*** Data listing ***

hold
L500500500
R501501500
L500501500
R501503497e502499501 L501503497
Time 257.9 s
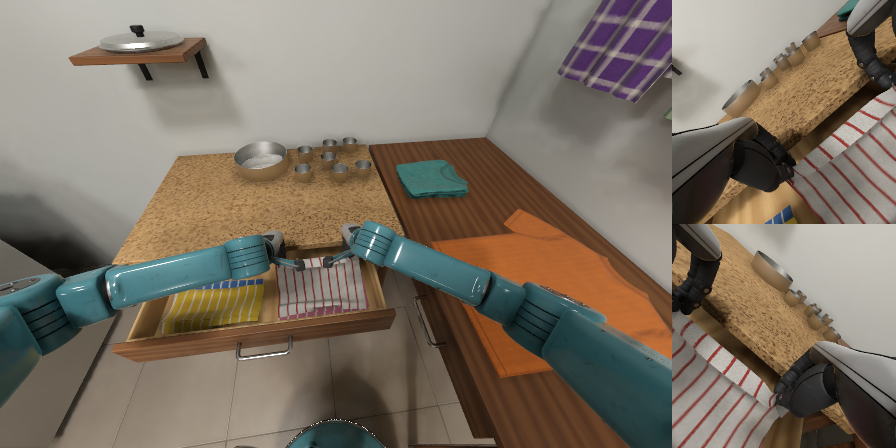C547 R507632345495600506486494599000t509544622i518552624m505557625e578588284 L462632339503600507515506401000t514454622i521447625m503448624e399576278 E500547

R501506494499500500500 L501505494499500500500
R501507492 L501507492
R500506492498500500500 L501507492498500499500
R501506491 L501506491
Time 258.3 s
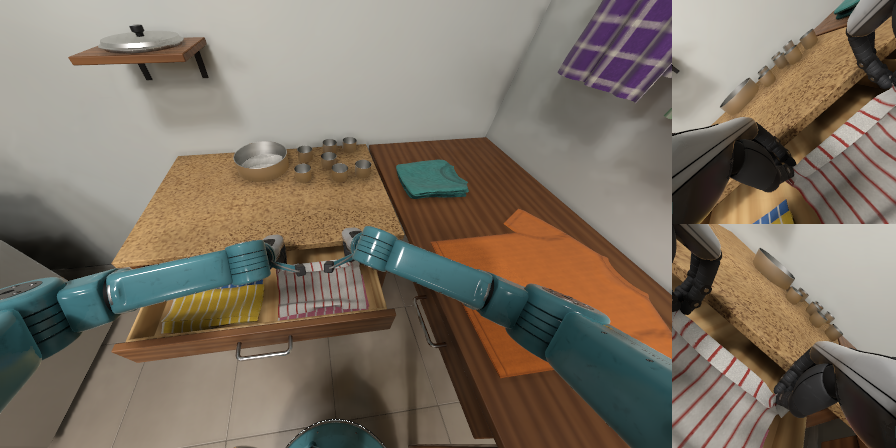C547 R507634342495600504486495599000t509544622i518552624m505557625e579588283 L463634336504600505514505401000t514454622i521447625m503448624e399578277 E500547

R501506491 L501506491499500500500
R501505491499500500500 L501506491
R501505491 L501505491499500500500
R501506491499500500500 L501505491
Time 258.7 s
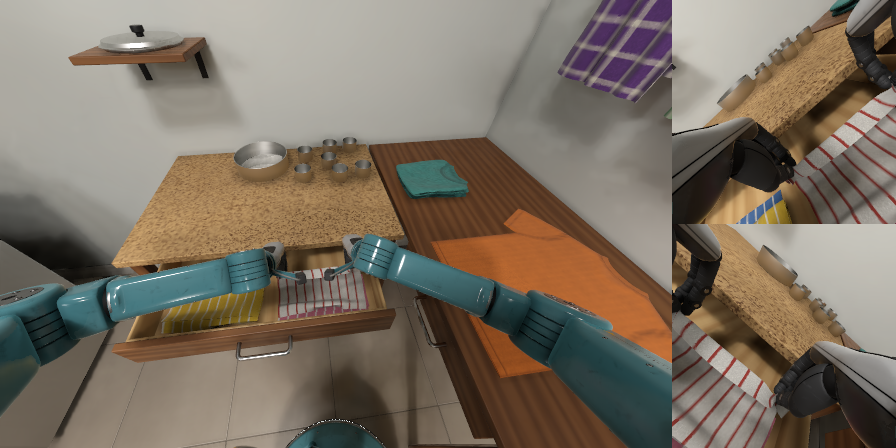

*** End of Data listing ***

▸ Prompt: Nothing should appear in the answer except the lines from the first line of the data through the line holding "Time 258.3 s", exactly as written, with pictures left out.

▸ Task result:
hold
L500500500
R501501500
L500501500
R501503497e502499501 L501503497
Time 257.9 s
C547 R507632345495600506486494599000t509544622i518552624m505557625e578588284 L462632339503600507515506401000t514454622i521447625m503448624e399576278 E500547

R501506494499500500500 L501505494499500500500
R501507492 L501507492
R500506492498500500500 L501507492498500499500
R501506491 L501506491
Time 258.3 s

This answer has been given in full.